IMO Team Selection Contest

Let $L_1$ and $L_2$ be the points of tangency of the external common tangent of the circles, $N_1$ and $N_2$ be the points of tangency of an internal common tangent, and $O_1$ and $O_2$ be the centers of the two circles (see Fig. 18).

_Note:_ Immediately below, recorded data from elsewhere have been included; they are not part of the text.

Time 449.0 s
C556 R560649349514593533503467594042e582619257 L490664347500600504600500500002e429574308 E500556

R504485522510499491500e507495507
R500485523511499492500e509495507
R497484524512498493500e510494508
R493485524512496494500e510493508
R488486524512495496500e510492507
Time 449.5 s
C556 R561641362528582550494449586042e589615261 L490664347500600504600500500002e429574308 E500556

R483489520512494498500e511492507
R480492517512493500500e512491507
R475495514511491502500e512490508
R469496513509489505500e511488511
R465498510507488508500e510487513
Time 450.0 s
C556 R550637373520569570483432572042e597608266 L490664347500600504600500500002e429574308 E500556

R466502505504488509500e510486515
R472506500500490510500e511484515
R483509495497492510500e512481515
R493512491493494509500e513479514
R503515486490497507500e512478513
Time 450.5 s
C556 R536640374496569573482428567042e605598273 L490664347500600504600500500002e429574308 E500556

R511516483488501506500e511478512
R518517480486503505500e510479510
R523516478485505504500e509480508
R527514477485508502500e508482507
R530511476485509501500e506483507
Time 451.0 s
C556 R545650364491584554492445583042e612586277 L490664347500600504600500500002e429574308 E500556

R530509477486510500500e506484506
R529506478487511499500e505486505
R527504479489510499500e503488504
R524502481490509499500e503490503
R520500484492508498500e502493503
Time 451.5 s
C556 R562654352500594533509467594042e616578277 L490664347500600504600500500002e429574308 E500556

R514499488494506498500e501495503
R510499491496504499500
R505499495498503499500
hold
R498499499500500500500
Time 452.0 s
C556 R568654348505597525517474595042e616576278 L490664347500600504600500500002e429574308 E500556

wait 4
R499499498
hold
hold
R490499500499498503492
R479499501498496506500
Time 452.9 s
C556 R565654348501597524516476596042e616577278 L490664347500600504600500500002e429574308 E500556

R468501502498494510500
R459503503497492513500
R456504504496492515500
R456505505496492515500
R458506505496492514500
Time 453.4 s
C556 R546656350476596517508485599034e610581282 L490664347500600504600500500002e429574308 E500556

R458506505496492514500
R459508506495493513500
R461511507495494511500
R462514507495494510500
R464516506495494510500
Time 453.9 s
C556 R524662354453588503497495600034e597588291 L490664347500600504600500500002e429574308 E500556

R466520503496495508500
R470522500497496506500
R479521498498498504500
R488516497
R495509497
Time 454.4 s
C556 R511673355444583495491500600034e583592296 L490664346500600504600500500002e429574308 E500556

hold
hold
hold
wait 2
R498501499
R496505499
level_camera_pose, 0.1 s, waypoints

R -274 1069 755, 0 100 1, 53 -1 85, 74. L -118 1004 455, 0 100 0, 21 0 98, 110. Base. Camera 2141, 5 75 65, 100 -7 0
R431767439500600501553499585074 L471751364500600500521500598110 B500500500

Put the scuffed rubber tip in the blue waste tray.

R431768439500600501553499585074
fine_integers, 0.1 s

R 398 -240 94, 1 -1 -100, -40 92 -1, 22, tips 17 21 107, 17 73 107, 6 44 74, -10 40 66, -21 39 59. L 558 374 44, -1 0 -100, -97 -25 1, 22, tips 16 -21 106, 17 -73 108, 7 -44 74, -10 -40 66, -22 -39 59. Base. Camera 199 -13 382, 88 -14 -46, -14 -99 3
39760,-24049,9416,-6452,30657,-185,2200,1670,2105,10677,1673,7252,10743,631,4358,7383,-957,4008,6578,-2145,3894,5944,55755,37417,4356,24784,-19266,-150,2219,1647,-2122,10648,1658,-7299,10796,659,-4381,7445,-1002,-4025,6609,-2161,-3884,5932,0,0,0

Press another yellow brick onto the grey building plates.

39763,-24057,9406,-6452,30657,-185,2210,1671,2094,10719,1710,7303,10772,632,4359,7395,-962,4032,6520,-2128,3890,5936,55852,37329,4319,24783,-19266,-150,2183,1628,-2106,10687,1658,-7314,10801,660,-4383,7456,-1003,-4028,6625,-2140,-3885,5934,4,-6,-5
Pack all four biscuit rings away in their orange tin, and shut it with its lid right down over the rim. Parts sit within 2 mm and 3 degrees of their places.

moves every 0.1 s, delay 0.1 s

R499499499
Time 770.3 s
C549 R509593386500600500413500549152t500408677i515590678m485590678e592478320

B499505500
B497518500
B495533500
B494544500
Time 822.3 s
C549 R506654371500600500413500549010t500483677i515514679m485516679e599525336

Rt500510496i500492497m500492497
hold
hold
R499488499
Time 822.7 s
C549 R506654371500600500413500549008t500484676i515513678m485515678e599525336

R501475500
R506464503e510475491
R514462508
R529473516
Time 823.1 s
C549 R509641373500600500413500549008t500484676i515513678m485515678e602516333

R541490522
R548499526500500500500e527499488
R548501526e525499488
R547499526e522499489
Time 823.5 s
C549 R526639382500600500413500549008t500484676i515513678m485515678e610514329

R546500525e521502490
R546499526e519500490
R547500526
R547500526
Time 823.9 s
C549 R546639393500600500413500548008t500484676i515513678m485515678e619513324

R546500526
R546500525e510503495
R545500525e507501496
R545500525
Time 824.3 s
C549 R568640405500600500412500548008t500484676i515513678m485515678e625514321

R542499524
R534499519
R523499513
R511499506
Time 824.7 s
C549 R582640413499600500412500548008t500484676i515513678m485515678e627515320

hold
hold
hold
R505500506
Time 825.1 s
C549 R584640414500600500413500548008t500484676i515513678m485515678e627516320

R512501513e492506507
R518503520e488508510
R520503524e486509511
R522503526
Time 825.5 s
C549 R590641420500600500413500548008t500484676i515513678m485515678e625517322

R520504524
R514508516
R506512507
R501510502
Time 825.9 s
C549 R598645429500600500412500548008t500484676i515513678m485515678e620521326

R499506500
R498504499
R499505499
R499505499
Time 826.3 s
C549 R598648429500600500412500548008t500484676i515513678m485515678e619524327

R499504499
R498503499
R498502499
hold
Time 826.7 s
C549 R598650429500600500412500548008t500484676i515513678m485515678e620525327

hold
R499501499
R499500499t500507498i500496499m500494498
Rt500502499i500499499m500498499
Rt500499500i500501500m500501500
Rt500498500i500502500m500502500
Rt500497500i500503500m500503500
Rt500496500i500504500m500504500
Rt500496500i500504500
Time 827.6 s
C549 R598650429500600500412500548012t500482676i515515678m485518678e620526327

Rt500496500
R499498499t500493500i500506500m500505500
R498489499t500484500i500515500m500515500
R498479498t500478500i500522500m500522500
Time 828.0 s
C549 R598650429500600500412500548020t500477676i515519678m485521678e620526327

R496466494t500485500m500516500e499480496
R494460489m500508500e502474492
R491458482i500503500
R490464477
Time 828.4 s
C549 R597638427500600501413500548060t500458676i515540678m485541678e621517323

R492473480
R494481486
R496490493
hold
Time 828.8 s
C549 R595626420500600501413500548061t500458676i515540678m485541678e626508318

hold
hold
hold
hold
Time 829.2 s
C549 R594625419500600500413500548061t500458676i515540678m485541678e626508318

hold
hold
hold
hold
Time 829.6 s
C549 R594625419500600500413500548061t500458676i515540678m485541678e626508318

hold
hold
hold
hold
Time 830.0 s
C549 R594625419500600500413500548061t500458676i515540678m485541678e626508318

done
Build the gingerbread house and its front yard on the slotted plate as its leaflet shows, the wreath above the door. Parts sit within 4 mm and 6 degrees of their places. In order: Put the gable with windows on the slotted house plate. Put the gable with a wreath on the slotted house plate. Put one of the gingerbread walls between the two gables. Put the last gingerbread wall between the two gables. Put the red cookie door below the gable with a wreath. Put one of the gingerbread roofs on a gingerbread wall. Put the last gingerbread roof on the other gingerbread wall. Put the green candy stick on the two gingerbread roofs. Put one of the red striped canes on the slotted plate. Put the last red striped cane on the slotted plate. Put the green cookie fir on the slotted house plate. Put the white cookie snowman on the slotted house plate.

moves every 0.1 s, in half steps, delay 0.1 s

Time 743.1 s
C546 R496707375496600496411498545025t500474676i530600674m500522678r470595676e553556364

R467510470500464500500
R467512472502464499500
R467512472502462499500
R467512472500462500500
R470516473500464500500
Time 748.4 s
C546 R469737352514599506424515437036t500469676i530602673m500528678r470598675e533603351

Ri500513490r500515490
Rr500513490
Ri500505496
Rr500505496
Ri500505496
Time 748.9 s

As all the lines $O_1{L}_1$, $AK$, and $O_2{L}_2$ are perpendicular to the line $L_1{L}_2$, they are parallel to each other and thus $$\frac{|L_{1}K|}{|L_{2}K|}=\frac{|O_{1}A|}{|O_{2}A|}.$$ The triangles $O_{1}A{N}_1$ and $O_{2}A{N}_2$ are similar because they are both right-angled and have the same vertical angles. Thus, $$\frac{|O_{1}A|}{|O_{2}A|}=\frac{|O_1{N}_1|}{|O_2{N}_2|}=\frac{|O_1{L}_1|}{|O_2{L}_2|}.$$ Therefore, the right-angled triangles $O_1{L}_{1}K$ and $O_2{L}_{2}K$ are similar due to proportionality of their legs. Hence, $\angle L_{1}K{O}_1=\angle L_{2}K{O}_2$.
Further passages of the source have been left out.